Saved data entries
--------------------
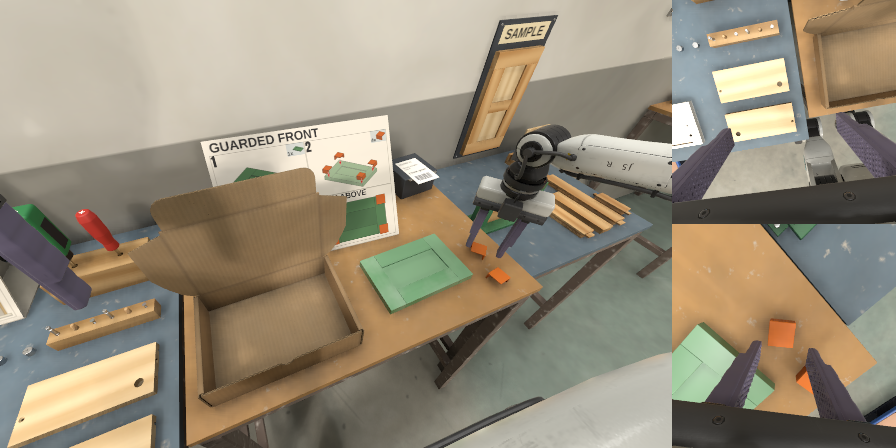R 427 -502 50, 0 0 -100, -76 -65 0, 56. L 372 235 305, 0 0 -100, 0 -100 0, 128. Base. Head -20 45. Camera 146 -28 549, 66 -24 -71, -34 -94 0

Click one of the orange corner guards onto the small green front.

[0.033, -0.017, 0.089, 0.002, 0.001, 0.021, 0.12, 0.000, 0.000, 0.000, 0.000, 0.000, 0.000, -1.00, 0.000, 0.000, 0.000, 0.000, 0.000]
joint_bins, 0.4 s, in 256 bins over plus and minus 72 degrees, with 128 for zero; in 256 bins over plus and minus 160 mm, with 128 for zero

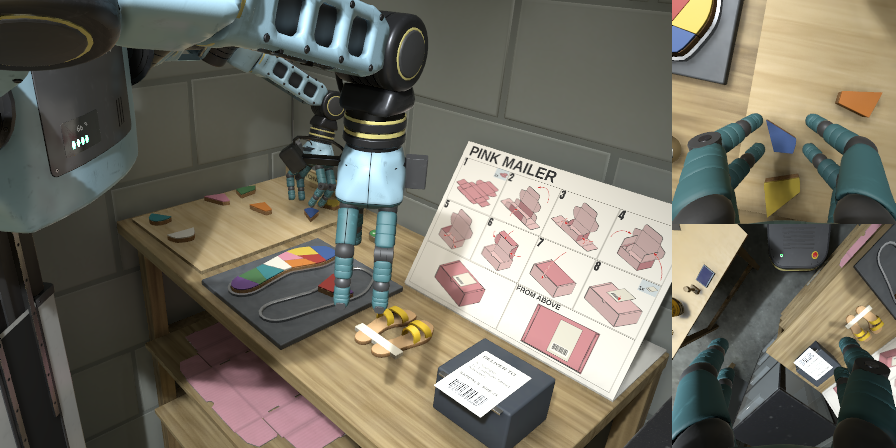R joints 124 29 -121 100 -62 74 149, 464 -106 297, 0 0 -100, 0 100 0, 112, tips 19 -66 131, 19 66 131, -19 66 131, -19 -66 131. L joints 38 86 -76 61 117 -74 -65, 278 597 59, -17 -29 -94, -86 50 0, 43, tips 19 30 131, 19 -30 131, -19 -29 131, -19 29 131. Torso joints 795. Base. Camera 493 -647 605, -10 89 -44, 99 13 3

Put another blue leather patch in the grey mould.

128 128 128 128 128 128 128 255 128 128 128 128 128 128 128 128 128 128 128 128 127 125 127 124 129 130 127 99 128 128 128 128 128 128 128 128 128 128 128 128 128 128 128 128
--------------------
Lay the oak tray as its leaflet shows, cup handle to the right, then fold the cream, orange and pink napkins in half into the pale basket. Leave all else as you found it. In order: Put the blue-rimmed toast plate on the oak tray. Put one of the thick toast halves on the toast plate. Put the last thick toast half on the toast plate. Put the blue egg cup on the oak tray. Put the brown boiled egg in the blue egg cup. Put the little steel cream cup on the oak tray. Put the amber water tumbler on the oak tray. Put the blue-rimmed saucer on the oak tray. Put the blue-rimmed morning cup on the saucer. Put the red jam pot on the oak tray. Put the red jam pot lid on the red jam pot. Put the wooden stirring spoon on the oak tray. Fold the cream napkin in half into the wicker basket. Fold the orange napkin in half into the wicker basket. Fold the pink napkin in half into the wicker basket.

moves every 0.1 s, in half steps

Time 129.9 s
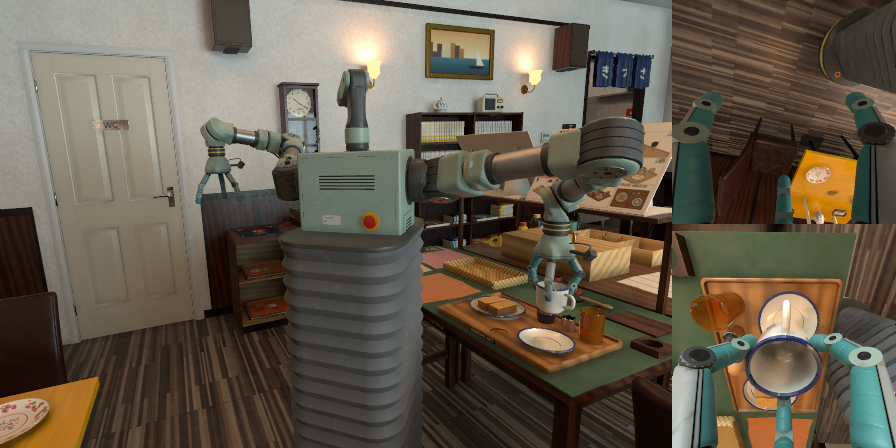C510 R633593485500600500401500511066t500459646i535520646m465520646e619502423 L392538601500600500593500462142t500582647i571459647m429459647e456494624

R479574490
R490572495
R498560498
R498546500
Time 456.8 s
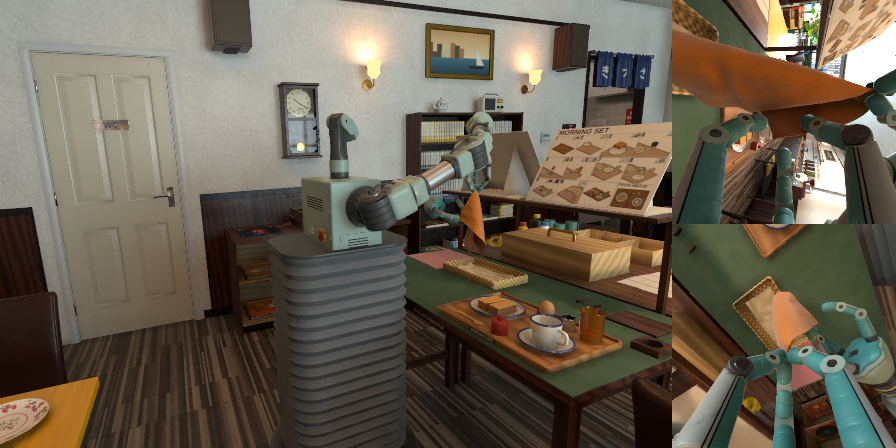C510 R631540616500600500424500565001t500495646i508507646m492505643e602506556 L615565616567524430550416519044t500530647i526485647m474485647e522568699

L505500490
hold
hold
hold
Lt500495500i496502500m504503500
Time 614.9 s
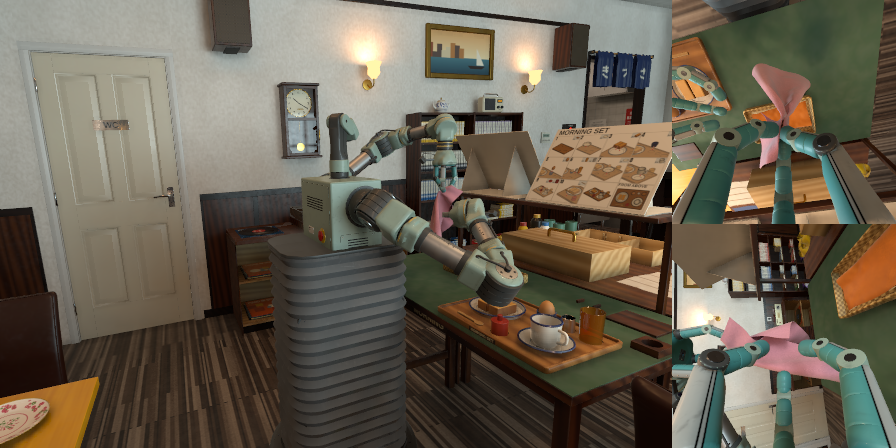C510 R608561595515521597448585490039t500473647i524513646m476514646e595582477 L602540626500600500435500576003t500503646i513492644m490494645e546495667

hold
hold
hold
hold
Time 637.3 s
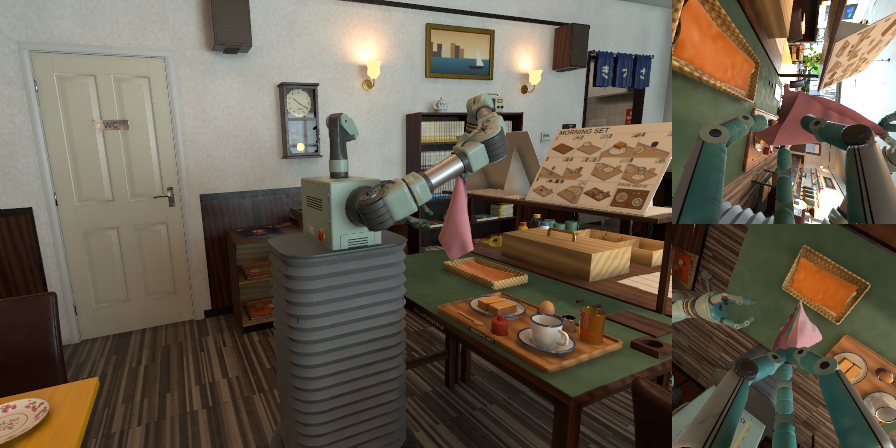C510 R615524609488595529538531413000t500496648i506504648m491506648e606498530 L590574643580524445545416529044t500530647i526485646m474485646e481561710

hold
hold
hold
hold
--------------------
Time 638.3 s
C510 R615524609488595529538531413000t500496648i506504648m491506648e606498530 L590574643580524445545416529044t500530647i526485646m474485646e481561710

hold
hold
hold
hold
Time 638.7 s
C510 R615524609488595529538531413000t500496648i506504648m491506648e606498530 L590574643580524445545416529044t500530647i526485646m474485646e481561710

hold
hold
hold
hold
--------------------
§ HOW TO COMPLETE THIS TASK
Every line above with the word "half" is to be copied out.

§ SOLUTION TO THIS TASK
Lay the oak tray as its leaflet shows, cup handle to the right, then fold the cream, orange and pink napkins in half into the pale basket. Leave all else as you found it. In order: Put the blue-rimmed toast plate on the oak tray. Put one of the thick toast halves on the toast plate. Put the last thick toast half on the toast plate. Put the blue egg cup on the oak tray. Put the brown boiled egg in the blue egg cup. Put the little steel cream cup on the oak tray. Put the amber water tumbler on the oak tray. Put the blue-rimmed saucer on the oak tray. Put the blue-rimmed morning cup on the saucer. Put the red jam pot on the oak tray. Put the red jam pot lid on the red jam pot. Put the wooden stirring spoon on the oak tray. Fold the cream napkin in half into the wicker basket. Fold the orange napkin in half into the wicker basket. Fold the pink napkin in half into the wicker basket.
moves every 0.1 s, in half steps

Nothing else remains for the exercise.